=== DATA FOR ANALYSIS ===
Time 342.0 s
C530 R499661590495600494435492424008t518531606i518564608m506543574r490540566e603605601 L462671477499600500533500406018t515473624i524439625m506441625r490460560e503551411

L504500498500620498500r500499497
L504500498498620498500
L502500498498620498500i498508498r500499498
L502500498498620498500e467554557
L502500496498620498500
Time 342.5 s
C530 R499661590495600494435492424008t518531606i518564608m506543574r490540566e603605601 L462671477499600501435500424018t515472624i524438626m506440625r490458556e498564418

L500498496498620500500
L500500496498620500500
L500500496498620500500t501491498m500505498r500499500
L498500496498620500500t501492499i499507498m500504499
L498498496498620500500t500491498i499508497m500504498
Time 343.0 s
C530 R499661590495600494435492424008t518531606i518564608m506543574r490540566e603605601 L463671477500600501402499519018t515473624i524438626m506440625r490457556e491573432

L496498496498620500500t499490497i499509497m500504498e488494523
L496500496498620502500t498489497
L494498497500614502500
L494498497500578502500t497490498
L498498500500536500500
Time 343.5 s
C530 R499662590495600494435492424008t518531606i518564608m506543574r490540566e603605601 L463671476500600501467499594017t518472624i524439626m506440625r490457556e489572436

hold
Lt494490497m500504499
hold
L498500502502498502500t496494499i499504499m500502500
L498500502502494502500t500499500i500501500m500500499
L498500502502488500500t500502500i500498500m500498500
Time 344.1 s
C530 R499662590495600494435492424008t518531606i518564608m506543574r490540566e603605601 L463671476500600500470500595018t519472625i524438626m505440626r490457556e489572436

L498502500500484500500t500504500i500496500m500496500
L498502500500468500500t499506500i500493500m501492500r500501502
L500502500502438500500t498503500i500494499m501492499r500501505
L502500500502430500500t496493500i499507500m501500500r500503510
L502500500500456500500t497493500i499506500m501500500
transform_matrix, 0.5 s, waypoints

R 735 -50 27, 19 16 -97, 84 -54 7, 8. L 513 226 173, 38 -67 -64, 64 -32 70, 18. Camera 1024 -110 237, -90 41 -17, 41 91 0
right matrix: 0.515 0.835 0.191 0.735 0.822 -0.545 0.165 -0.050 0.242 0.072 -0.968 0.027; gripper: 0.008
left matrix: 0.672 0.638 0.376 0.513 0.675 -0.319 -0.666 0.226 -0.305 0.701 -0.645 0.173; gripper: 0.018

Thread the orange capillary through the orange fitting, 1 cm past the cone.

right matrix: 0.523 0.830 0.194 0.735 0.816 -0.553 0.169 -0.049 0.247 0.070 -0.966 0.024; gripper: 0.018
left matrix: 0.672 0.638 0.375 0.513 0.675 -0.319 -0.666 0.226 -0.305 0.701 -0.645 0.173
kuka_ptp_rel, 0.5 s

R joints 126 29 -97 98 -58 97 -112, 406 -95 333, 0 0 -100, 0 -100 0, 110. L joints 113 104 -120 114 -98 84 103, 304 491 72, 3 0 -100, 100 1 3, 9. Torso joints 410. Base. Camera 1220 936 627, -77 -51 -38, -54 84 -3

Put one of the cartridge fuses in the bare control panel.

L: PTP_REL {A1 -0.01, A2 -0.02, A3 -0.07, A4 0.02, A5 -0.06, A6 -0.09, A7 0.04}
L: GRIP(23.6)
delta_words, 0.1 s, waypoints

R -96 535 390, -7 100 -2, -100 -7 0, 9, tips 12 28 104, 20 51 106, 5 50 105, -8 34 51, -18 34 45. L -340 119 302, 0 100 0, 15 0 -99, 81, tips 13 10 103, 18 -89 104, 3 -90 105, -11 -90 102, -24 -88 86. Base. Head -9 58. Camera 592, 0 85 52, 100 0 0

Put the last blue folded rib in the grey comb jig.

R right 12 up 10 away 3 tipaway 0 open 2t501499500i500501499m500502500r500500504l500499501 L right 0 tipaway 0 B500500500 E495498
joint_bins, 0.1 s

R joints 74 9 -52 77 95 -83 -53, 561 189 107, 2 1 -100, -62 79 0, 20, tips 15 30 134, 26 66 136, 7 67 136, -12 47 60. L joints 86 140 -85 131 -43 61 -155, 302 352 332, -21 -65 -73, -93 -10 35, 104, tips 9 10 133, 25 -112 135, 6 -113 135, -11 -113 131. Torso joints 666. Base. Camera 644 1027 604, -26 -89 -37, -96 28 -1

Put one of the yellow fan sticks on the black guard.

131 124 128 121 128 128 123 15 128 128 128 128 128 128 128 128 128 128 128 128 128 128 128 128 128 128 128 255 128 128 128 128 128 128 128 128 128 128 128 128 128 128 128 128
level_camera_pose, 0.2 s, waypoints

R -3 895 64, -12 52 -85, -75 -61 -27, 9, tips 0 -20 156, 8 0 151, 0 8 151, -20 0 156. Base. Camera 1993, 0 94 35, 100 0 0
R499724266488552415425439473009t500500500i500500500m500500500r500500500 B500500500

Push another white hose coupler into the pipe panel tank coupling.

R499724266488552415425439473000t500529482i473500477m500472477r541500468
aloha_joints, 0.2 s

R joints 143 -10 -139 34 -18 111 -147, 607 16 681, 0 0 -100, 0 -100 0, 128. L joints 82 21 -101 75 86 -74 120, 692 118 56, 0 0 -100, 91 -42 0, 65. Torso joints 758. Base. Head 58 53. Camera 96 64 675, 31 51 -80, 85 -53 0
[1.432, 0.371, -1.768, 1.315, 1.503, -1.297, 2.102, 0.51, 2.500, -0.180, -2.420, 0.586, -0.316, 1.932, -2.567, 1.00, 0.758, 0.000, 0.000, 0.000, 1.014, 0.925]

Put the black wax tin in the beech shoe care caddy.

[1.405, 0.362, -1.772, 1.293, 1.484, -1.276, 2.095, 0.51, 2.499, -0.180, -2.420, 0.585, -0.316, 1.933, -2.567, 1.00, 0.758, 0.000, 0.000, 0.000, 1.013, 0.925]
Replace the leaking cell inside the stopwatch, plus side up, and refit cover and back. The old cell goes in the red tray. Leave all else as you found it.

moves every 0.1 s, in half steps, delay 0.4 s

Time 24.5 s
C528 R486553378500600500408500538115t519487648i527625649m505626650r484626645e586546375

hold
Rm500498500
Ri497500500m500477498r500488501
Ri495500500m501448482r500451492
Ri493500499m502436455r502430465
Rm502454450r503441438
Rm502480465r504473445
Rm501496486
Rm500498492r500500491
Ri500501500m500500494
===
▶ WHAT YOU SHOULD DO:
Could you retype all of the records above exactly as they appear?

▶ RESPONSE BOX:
Time 342.0 s
C530 R499661590495600494435492424008t518531606i518564608m506543574r490540566e603605601 L462671477499600500533500406018t515473624i524439625m506441625r490460560e503551411

L504500498500620498500r500499497
L504500498498620498500
L502500498498620498500i498508498r500499498
L502500498498620498500e467554557
L502500496498620498500
Time 342.5 s
C530 R499661590495600494435492424008t518531606i518564608m506543574r490540566e603605601 L462671477499600501435500424018t515472624i524438626m506440625r490458556e498564418

L500498496498620500500
L500500496498620500500
L500500496498620500500t501491498m500505498r500499500
L498500496498620500500t501492499i499507498m500504499
L498498496498620500500t500491498i499508497m500504498
Time 343.0 s
C530 R499661590495600494435492424008t518531606i518564608m506543574r490540566e603605601 L463671477500600501402499519018t515473624i524438626m506440625r490457556e491573432

L496498496498620500500t499490497i499509497m500504498e488494523
L496500496498620502500t498489497
L494498497500614502500
L494498497500578502500t497490498
L498498500500536500500
Time 343.5 s
C530 R499662590495600494435492424008t518531606i518564608m506543574r490540566e603605601 L463671476500600501467499594017t518472624i524439626m506440625r490457556e489572436

hold
Lt494490497m500504499
hold
L498500502502498502500t496494499i499504499m500502500
L498500502502494502500t500499500i500501500m500500499
L498500502502488500500t500502500i500498500m500498500
Time 344.1 s
C530 R499662590495600494435492424008t518531606i518564608m506543574r490540566e603605601 L463671476500600500470500595018t519472625i524438626m505440626r490457556e489572436

L498502500500484500500t500504500i500496500m500496500
L498502500500468500500t499506500i500493500m501492500r500501502
L500502500502438500500t498503500i500494499m501492499r500501505
L502500500502430500500t496493500i499507500m501500500r500503510
L502500500500456500500t497493500i499506500m501500500
transform_matrix, 0.5 s, waypoints

R 735 -50 27, 19 16 -97, 84 -54 7, 8. L 513 226 173, 38 -67 -64, 64 -32 70, 18. Camera 1024 -110 237, -90 41 -17, 41 91 0
right matrix: 0.515 0.835 0.191 0.735 0.822 -0.545 0.165 -0.050 0.242 0.072 -0.968 0.027; gripper: 0.008
left matrix: 0.672 0.638 0.376 0.513 0.675 -0.319 -0.666 0.226 -0.305 0.701 -0.645 0.173; gripper: 0.018

Thread the orange capillary through the orange fitting, 1 cm past the cone.

right matrix: 0.523 0.830 0.194 0.735 0.816 -0.553 0.169 -0.049 0.247 0.070 -0.966 0.024; gripper: 0.018
left matrix: 0.672 0.638 0.375 0.513 0.675 -0.319 -0.666 0.226 -0.305 0.701 -0.645 0.173
kuka_ptp_rel, 0.5 s

R joints 126 29 -97 98 -58 97 -112, 406 -95 333, 0 0 -100, 0 -100 0, 110. L joints 113 104 -120 114 -98 84 103, 304 491 72, 3 0 -100, 100 1 3, 9. Torso joints 410. Base. Camera 1220 936 627, -77 -51 -38, -54 84 -3

Put one of the cartridge fuses in the bare control panel.

L: PTP_REL {A1 -0.01, A2 -0.02, A3 -0.07, A4 0.02, A5 -0.06, A6 -0.09, A7 0.04}
L: GRIP(23.6)
delta_words, 0.1 s, waypoints

R -96 535 390, -7 100 -2, -100 -7 0, 9, tips 12 28 104, 20 51 106, 5 50 105, -8 34 51, -18 34 45. L -340 119 302, 0 100 0, 15 0 -99, 81, tips 13 10 103, 18 -89 104, 3 -90 105, -11 -90 102, -24 -88 86. Base. Head -9 58. Camera 592, 0 85 52, 100 0 0

Put the last blue folded rib in the grey comb jig.

R right 12 up 10 away 3 tipaway 0 open 2t501499500i500501499m500502500r500500504l500499501 L right 0 tipaway 0 B500500500 E495498
joint_bins, 0.1 s

R joints 74 9 -52 77 95 -83 -53, 561 189 107, 2 1 -100, -62 79 0, 20, tips 15 30 134, 26 66 136, 7 67 136, -12 47 60. L joints 86 140 -85 131 -43 61 -155, 302 352 332, -21 -65 -73, -93 -10 35, 104, tips 9 10 133, 25 -112 135, 6 -113 135, -11 -113 131. Torso joints 666. Base. Camera 644 1027 604, -26 -89 -37, -96 28 -1

Put one of the yellow fan sticks on the black guard.

131 124 128 121 128 128 123 15 128 128 128 128 128 128 128 128 128 128 128 128 128 128 128 128 128 128 128 255 128 128 128 128 128 128 128 128 128 128 128 128 128 128 128 128
level_camera_pose, 0.2 s, waypoints

R -3 895 64, -12 52 -85, -75 -61 -27, 9, tips 0 -20 156, 8 0 151, 0 8 151, -20 0 156. Base. Camera 1993, 0 94 35, 100 0 0
R499724266488552415425439473009t500500500i500500500m500500500r500500500 B500500500

Push another white hose coupler into the pipe panel tank coupling.

R499724266488552415425439473000t500529482i473500477m500472477r541500468
aloha_joints, 0.2 s

R joints 143 -10 -139 34 -18 111 -147, 607 16 681, 0 0 -100, 0 -100 0, 128. L joints 82 21 -101 75 86 -74 120, 692 118 56, 0 0 -100, 91 -42 0, 65. Torso joints 758. Base. Head 58 53. Camera 96 64 675, 31 51 -80, 85 -53 0
[1.432, 0.371, -1.768, 1.315, 1.503, -1.297, 2.102, 0.51, 2.500, -0.180, -2.420, 0.586, -0.316, 1.932, -2.567, 1.00, 0.758, 0.000, 0.000, 0.000, 1.014, 0.925]

Put the black wax tin in the beech shoe care caddy.

[1.405, 0.362, -1.772, 1.293, 1.484, -1.276, 2.095, 0.51, 2.499, -0.180, -2.420, 0.585, -0.316, 1.933, -2.567, 1.00, 0.758, 0.000, 0.000, 0.000, 1.013, 0.925]
Replace the leaking cell inside the stopwatch, plus side up, and refit cover and back. The old cell goes in the red tray. Leave all else as you found it.

moves every 0.1 s, in half steps, delay 0.4 s

Time 24.5 s
C528 R486553378500600500408500538115t519487648i527625649m505626650r484626645e586546375

hold
Rm500498500
Ri497500500m500477498r500488501
Ri495500500m501448482r500451492
Ri493500499m502436455r502430465
Rm502454450r503441438
Rm502480465r504473445
Rm501496486
Rm500498492r500500491
Ri500501500m500500494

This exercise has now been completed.